Tengo un conjunto de datos con el que me gustaría comparar el efecto de la especie y el hábitat en la tasa de movimiento, con comparaciones de pares. También me gustaría incluir el efecto del individuo (¿como un factor aleatorio?) - este factor aleatorio es la parte que no sé cómo hacer, al menos no en el marco de Anova()
.
Aquí hay un subconjunto de los datos:
species <- c("a", "b", "c", "a", "a", "b", "c", "a", "a", "b", "c", "a", "a", "b", "c",
"a", "a", "b", "c", "a")
habitat <- c("x", "x", "x", "y", "y", "y", "x", "x", "y", "z", "y", "y", "z", "z", "x",
"x", "y", "y", "z", "z")
mvt.rate <- c(6, 5, 7, 8, 9, 4, 3, 5, 6, 9, 3, 6, 6, 7, 8, 9, 5, 6, 7, 8)
ind <- as.factor(c(1, 2, 3, 4, 1, 2, 3, 4, 1, 2, 3, 4, 1, 2, 3, 4, 1, 2, 3, 4))
data1 <- data.frame(species, habitat, mvt.rate, ind)
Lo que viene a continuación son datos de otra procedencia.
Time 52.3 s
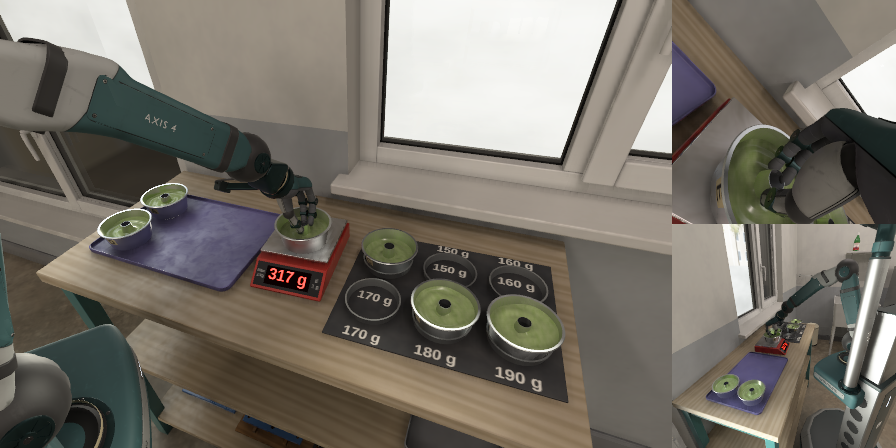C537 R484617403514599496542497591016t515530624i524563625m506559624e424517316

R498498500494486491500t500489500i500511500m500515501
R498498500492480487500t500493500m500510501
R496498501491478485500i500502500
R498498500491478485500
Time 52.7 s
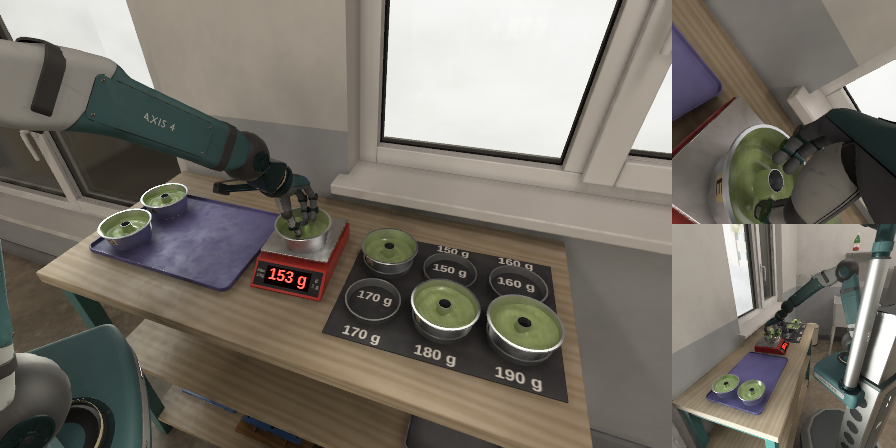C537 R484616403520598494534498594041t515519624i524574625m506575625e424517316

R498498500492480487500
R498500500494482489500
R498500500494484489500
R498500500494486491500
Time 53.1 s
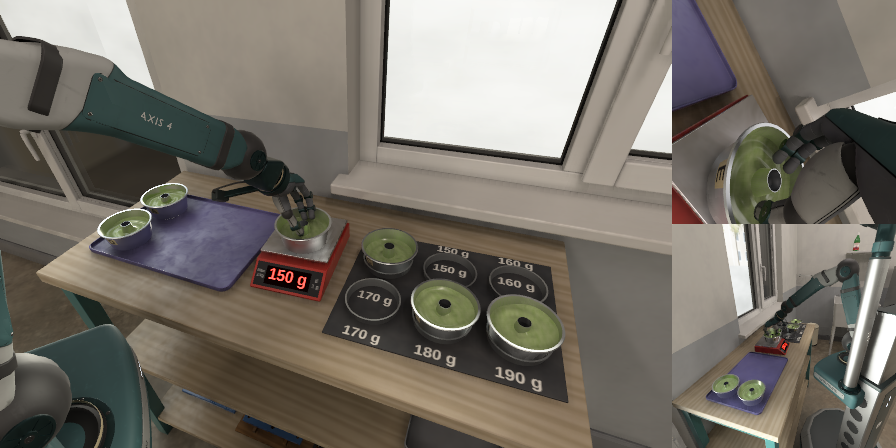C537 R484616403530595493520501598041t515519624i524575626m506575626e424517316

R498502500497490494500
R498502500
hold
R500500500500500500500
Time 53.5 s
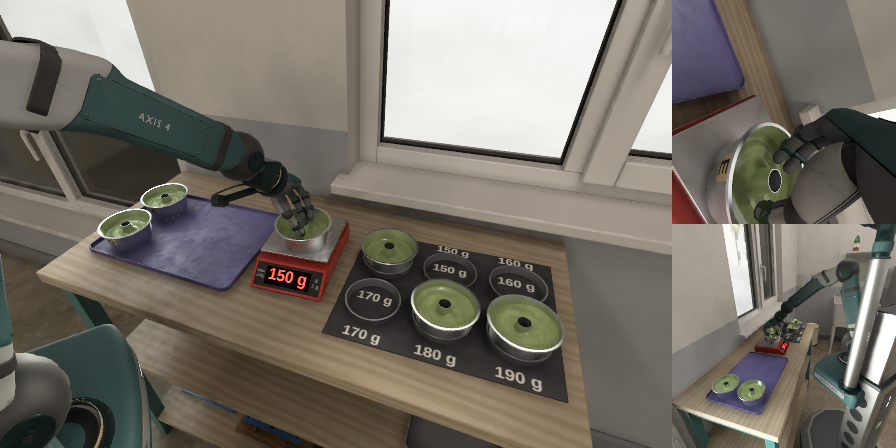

Actualmente, simplemente estoy ejecutando un ANOVA bidireccional con comparaciones de pares, sin considerar el efecto del individuo, de la siguiente manera:
fit <- lm(mvt.rate ~ habitat + species, data=data1)
require(car)
Anova(fit, type="III")
require(agricolae)
#comparación de hábitats
comparison.hab <- HSD.test(fit, "habitat", group=TRUE)
#comparación de especies
comparison.sp <- HSD.test(fit, "species", group=TRUE)
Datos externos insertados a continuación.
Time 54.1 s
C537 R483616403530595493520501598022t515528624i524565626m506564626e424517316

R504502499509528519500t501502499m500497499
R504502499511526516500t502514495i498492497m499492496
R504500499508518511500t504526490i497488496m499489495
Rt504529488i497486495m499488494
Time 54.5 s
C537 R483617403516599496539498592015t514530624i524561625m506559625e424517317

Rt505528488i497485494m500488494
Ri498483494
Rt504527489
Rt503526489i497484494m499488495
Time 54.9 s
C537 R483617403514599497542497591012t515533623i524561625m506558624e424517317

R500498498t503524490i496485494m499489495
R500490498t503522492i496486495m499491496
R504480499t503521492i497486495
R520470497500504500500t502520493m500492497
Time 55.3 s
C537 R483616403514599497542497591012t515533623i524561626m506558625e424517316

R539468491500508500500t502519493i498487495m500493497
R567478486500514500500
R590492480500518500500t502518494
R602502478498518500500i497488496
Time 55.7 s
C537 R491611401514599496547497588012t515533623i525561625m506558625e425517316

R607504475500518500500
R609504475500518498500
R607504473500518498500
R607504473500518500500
En el conjunto de datos, cada fila representa un movimiento, y en muchos casos, los individuos realizan varios movimientos (no independientes) - actualmente no estoy considerando esta falta de independencia de mvt.rate e individuo. Creo que la forma correcta de hacer esto es considerar al individuo como una variable aleatoria, pero no estoy completamente seguro.